In its crystal structure, determined by X-ray diffraction, the methyl ester of ( R,R)-tartaric acid monoamide crystallizes with two molecules per assymetric unit. Each molecule displays subtle conformational differences effected by 180° rotation by the methyl ester group about the C-C* bond, whereas the staggered conformation around the central C*-C* bond, with a trans arrangement of the ester and amide substituents, and the eclipsed orientation of the amide nitrogen atom with respect to the nearest hydroxyl group, remains the same in both molecules.
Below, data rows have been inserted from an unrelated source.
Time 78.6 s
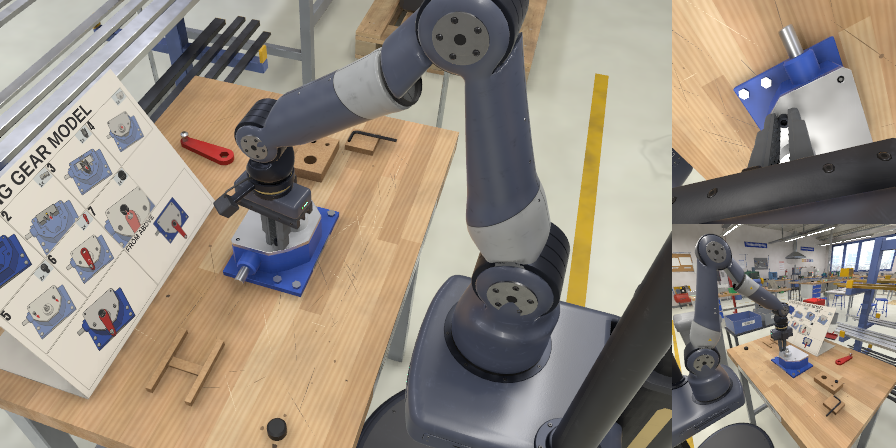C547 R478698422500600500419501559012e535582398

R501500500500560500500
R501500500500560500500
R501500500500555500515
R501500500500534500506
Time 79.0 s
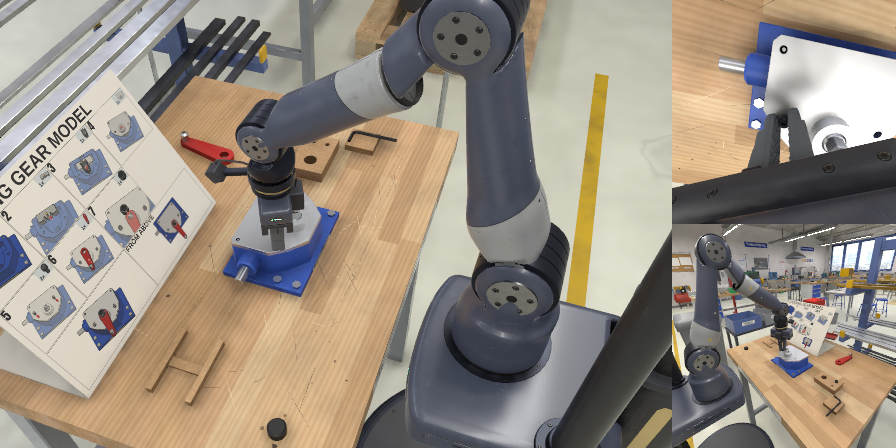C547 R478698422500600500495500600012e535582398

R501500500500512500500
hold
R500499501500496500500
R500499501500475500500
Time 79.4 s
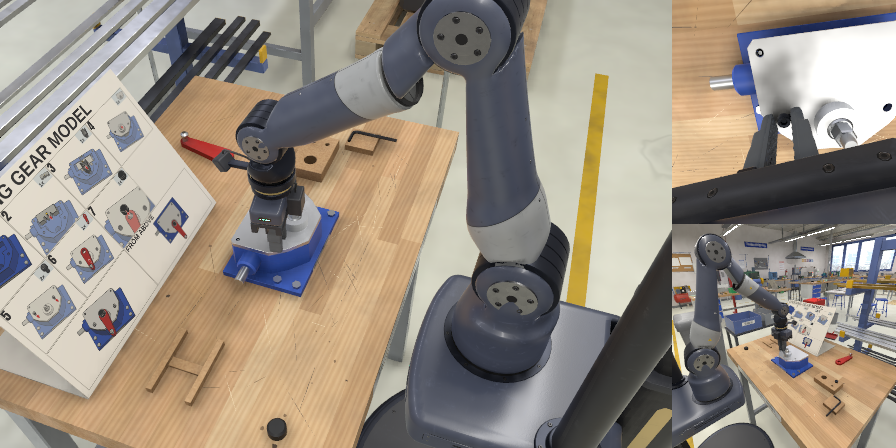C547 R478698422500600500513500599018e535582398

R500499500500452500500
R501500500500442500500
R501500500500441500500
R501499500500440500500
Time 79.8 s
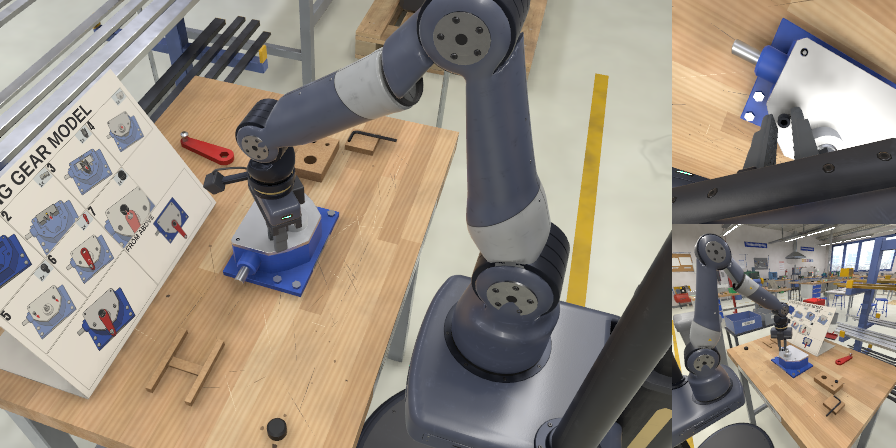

MNDO and ab initio single-point energies for the two molecules indicate that the lower energy molecule is that with the α-hydroxyl group eclipsed by the carbonyl group rather than the methoxy oxygen atom. Conformers observed in the crystal structure differ from those obtained by full MNDO optimization in the planarity of α-hydroxyester and α-hydroxyamide residues. Ab initio calculations at the 6-31G* level on smaller systems, i.e. (2 R,3 R)-2,3-butanediol and (2 R,3 R)-2,3-dihydroxy-butanedinitrile, suggest different conformational preferences for the two model compounds (gauche vs. trans with respect to the carbon chain), and point to the importance of the intramolecular hydrogen bond in stabilizing the gauche orientation of the vicinal OH groups. A similar hydrogen bond may be present in one of two crystallographically independent molecules of the methyl ester of ( R,R)-tartaric acid monoamide, but only as a minor component in a complex system of intermolecular hydrogen bonds.